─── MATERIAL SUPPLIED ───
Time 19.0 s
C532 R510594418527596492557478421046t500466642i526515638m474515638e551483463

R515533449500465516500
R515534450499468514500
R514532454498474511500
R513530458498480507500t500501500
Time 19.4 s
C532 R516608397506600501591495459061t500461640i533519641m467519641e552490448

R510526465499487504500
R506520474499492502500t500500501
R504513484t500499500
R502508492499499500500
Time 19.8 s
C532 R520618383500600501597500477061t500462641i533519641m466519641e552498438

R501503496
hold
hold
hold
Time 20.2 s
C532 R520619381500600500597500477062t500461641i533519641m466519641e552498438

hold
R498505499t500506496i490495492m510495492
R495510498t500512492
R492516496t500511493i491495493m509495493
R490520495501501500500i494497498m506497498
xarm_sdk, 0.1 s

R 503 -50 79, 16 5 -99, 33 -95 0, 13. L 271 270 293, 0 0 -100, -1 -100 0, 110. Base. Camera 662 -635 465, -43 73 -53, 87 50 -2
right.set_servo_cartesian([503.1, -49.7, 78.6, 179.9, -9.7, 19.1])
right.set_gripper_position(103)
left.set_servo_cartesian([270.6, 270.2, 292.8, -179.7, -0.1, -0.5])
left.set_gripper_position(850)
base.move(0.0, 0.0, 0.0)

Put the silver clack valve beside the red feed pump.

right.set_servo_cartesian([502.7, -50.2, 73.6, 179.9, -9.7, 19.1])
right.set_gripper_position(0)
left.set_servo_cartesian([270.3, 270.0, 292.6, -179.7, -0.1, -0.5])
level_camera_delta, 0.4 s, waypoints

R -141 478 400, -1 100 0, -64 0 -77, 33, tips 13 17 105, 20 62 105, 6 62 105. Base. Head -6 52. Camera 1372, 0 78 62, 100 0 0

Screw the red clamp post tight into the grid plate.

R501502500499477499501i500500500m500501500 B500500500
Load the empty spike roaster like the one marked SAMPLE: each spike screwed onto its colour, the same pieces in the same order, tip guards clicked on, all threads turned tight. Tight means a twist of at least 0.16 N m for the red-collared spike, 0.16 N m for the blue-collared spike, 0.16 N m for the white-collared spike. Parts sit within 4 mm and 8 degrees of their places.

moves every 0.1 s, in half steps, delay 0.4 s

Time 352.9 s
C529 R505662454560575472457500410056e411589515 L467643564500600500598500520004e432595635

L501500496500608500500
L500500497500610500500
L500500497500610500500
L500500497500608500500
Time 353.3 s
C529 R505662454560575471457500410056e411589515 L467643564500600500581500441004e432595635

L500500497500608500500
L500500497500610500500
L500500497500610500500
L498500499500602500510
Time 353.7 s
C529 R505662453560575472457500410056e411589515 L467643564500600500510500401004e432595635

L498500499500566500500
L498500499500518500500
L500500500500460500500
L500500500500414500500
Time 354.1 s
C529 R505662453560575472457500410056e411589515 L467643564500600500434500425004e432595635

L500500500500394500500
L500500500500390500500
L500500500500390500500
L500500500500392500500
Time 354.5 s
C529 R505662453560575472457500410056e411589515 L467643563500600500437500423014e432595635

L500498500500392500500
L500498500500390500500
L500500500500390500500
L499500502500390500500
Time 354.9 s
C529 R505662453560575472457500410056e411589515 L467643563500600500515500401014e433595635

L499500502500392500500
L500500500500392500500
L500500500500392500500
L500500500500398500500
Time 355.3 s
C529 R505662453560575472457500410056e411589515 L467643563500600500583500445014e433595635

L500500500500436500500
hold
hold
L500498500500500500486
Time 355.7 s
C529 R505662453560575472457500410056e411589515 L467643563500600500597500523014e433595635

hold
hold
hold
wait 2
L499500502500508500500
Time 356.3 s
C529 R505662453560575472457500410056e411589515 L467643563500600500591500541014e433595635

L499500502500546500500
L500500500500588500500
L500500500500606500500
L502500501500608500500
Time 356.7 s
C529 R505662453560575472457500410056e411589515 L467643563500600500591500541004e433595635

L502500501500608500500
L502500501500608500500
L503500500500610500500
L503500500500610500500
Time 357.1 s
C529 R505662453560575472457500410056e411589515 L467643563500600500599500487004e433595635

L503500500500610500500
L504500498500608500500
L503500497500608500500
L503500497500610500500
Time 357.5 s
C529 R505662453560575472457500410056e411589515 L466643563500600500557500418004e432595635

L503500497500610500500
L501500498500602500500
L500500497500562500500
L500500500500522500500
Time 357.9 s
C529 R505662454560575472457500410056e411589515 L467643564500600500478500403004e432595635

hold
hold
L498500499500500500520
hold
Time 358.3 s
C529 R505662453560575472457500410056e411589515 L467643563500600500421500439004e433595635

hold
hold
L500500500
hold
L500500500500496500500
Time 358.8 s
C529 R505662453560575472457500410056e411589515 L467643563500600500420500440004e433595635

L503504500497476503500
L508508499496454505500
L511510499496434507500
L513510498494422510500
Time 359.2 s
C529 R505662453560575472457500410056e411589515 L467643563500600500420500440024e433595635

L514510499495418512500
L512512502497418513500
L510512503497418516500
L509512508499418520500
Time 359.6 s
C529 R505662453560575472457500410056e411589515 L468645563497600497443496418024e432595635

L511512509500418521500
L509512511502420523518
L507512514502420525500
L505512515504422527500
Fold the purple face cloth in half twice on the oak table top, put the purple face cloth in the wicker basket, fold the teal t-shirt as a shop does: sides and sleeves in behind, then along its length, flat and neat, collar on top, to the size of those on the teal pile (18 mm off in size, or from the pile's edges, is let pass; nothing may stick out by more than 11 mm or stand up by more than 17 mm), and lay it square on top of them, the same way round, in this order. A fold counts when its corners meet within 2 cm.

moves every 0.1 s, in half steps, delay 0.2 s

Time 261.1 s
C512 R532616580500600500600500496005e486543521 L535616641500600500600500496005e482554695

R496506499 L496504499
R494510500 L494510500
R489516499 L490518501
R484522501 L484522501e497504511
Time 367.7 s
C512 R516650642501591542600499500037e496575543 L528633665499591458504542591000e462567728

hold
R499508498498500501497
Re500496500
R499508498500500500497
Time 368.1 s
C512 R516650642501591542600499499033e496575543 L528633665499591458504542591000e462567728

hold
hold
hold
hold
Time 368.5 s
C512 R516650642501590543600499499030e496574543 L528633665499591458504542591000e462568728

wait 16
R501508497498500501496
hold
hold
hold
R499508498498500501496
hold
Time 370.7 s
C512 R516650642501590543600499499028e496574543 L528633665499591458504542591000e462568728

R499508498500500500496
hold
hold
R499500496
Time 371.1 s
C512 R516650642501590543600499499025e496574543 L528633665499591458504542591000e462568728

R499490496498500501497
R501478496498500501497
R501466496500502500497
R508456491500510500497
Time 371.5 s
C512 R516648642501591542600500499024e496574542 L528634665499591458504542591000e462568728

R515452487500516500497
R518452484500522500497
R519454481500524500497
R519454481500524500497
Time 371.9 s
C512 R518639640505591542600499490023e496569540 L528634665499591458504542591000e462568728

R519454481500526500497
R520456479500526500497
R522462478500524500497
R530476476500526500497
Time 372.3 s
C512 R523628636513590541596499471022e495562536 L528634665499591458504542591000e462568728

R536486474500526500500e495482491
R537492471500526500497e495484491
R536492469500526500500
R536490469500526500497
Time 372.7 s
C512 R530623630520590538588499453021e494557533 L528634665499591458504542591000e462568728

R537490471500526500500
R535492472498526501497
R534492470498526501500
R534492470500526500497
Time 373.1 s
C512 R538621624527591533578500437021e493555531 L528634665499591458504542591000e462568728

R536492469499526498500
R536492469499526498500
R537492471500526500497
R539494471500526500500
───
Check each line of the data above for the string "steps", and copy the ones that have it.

moves every 0.1 s, in half steps, delay 0.4 s
moves every 0.1 s, in half steps, delay 0.2 s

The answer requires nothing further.